Analysts need to distinguish between coviewing and active mediation because coviewing can occur with or without discussion. Despite the popular view that coviewing should benefit children, coviewing's value is questionable if done without significant evaluative discussion. Often, parents and children watch television together without discussing media content or without discussing it critically, doing so primarily because they like the content and want to share time together. As a result, children appear to interpret coviewing as endorsement. Accordingly, scholars have found that coviewing can increase perceived realism, the learning of aggression, and positive attitudes toward violence and sex.

Parents tend to coview less with older children than with younger children. More frequent coviewers tend to use media more heavily, to speak more positively about television content, to consider television a useful tool, and to possess a more control-oriented communication style. Coviewing appears to be uncorrelated with critical discussion and tends to be positive more often than negative. Nevertheless, while insufficient on its own, coviewing can provide the impetus for discussing issues difficult to bring up in another context, and it can cultivate positive family relationships.

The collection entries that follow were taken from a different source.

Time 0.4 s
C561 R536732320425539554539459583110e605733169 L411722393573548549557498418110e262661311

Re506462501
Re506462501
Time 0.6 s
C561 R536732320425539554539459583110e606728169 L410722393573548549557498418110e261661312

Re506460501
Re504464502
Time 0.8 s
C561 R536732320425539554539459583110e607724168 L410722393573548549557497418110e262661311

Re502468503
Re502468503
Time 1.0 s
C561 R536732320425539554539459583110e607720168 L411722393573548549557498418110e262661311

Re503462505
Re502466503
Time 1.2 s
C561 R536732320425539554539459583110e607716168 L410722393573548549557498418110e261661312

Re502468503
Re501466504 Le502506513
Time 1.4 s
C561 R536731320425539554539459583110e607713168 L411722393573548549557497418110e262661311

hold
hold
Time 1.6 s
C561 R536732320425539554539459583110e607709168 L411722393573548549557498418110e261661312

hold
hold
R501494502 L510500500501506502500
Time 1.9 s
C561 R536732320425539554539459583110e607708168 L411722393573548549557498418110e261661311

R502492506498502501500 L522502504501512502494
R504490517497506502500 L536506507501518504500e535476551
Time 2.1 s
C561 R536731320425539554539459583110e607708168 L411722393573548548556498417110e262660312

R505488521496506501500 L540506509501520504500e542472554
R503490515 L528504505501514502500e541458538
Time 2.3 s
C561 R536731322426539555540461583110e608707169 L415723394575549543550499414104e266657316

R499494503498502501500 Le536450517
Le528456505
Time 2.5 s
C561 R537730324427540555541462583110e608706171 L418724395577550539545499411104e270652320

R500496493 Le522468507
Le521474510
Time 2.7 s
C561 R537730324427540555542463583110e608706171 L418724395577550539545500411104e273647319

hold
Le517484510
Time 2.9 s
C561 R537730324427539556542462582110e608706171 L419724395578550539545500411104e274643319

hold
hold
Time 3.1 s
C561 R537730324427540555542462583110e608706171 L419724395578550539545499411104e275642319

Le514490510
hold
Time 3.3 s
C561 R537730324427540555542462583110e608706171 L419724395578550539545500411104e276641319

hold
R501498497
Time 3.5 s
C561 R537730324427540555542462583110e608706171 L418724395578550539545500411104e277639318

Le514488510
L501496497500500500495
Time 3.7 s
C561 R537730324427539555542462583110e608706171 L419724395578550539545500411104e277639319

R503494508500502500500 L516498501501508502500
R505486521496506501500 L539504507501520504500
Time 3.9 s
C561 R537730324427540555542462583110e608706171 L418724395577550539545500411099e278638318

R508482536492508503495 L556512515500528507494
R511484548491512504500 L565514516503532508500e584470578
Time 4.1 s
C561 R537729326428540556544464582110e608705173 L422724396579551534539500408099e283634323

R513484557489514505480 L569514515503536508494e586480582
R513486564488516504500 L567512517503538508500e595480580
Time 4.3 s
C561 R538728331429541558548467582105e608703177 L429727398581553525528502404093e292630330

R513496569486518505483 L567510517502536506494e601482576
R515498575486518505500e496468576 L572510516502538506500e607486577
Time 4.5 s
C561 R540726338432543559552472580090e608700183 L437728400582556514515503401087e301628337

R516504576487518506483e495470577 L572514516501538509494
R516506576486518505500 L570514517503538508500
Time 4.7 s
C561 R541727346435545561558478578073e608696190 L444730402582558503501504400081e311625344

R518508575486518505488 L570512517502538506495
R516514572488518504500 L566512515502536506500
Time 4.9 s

From a theoretical point of view, it appears to matter little which medium is under scrutiny. Although less research exists on parental co-use of new technologies, Peter Nikken and Jeroen Jansz have demonstrated that, as with television coviewing, parents and children tend to play video games together when parents believe that the games have socioemotional benefits. Further paralleling the findings of the television-based studies, Nikken and Jansz have found that what they call conscious coplaying occurs more often among parents who play more often themselves and who have younger children.

To measure coviewing, scholars most commonly isolate coviewing behavior from motivations and discussion, often using global measures and more recently measuring it across genres for added reliability and precision. Patti Valkenburg and colleagues have employed a construct called social coviewing, which incorporates motivational characteristics, behavioral patterns, and affirmative discussion. Scholars have suggested that future research should examine the implications of children's perceptions versus parents' perceptions, which often differ, continue to investigate the implications of passive and active communication patterns between significant adults and children, and expand studies to explore the ramifications of peer-to-peer coviewing and coplaying.